Yet he could understand her emotion. It had been a long time since he had lived in Castletown. But he wished his last look at the old town had not been like this.
He turned toward Pudgy. "Now you can talk. Let's have it."
Pudgy said sullenly, "I've already talked too much. You didn't believe me, anyway."
Wales' face hardened. He said, "All right. The flames will reach this residential section in an hour. We'll leave you here."
It was enough. Their prisoner's doughy face seemed to fall apart a little.
"All right!" he cried. "But what's the use telling you when you just say I'm lying?"
"Nevertheless, give it to me from the first," Wales ordered.
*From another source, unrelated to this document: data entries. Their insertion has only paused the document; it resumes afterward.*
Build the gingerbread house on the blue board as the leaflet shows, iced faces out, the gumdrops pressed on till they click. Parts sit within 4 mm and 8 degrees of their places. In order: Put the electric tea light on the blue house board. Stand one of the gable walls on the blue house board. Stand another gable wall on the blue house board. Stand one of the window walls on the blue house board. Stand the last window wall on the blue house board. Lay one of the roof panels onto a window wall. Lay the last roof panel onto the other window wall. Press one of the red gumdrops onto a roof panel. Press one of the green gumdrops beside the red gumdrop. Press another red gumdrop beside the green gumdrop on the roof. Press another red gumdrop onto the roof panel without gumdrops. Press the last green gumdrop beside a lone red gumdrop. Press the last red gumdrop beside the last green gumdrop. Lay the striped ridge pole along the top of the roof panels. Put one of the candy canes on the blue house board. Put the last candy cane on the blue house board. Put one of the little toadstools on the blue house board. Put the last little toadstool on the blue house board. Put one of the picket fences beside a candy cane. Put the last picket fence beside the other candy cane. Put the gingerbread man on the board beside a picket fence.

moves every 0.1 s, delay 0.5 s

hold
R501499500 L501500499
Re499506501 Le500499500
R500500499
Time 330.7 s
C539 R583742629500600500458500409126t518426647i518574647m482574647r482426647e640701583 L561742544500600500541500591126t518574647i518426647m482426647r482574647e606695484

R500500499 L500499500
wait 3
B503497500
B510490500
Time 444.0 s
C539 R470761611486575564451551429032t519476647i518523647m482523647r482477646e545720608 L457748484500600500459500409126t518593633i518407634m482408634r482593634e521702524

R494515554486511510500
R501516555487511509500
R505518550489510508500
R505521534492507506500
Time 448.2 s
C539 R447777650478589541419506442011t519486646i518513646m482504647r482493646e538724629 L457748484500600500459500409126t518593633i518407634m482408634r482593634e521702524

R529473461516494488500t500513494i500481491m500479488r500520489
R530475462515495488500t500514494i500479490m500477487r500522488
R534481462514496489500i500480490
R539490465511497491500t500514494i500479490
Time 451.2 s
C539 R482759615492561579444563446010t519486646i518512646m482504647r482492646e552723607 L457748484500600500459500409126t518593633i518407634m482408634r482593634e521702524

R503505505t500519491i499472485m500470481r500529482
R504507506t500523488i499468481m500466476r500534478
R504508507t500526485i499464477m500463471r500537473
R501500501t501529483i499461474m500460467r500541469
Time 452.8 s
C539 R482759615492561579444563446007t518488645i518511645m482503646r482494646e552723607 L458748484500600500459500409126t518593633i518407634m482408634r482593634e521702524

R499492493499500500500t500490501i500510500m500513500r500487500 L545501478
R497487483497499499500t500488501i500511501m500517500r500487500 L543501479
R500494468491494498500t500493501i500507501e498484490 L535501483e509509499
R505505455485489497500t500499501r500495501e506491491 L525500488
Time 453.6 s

Pudgy said, "Look, this whole scheme to keep the crummy no-goods here on Earth—that wasn't my idea. Five years ago, when they were first organizing Operation Doomsday, I got a job in the Evacuation Police. I did all right. Pretty soon I was a sergeant. Then—I began to hear things about the Evacuation from one of the other sergeants."
The man paused, then went on. "Eugene—that was my friend in the Police—told me that Fairlie and some other Evacuation officials needed some men for special secret police work. Said the work was so important and so secret nobody must know about it. I said okay, I'd like to be one of these special secret Evacuation Police. So they took me in. And Fairlie himself talked to me and a couple of others."